Prochloreperazine is the generic for Compazine. I was never able to take it b/c I found out long ago that I was allergic to it when it was prescribed for nausea associated with a stomach flu I contracted. During my ABVD chemo treatment course, I was given Zofran as well as a steroid, Dexamethasone. They tried me on Zofran (which is AMAZING, btw) and Reglan to start, however, I found that I had the same psychotic reaction to Reglan that I did with Compazine. I have heard about Emend and hear it is the latest and greatest, however, I've never tried it.

I had next to NO NAUSEA at all during my treatment. I always stayed hydrated and used sports drinks such as Zero (since I don't eat or drink sugar). I always kept a little something in my stomach to keep it constant AND I took Vitamin B6, which is being investigated as to whether that was the golden key that prevented me from long term peripheral neuropathy towards the completion of my treatment.

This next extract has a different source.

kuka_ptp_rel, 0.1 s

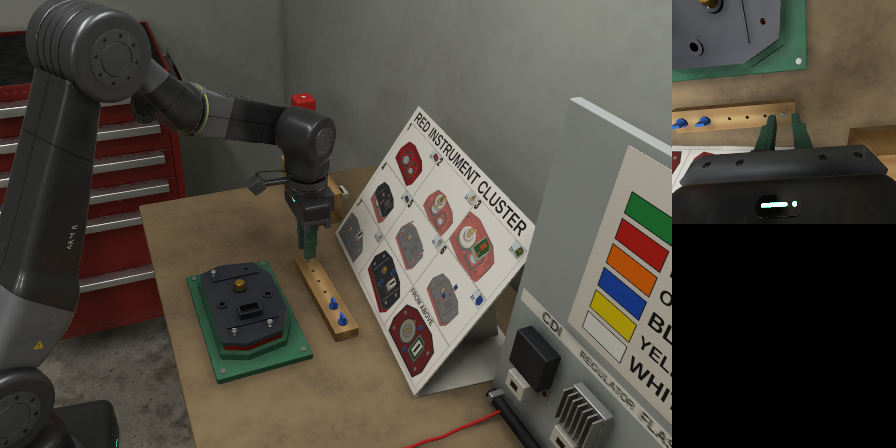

I am suffering from large b cell lymphoma... I HIGHLY recommend emend ... It is very expensive and some insurance will not pay for it. Some pharmacies even have to order it because they do not keep it on hand.

My husband did take the Emend for the first 3 days following chemo and it did work along with the steroids. By the 4th day he was prescribed the Compazine and it made his sugar skyrocket. He is type 1 diabetic. We are currently trying alternative to see if that will be a better treatment regimen than chemo. How are you doing with your treatment and what chemo drugs do they have you on?

I just finished 6 rounds of chemo that included an antibody. I was diagnosed with stage 1 lymphoma in November. I Just got first clean PET scan 3 days ago.
towards the last of the six treatments just the thought of the next treatment made me experience nausea. Zofran and Phenergan kept nausea at bay but Emend eliminated nausea all together.

My Grand Daughter was diagnosed with Hodking Nodular Lymphoma in Gebruary. She is 22 yrs old. She is a part time College student and works full time at as a hostes at a Restaurant. She is on ABVD Chemo treatment and takes compazine for nausea. She just had her 3rd chemo treatment last Friday April 30. She has been doing pretty good no nausea or fatigue after chemo we are hoping it will continue with the grace of God. My concern is she went back to work last week in order to keep her insurance she is only working 2 days a week she gets 3 shots of Neupogen after her chemo treatment this is suppose to keep her white blood cell count up is any one familiar with this drug? I will appreciate your reply.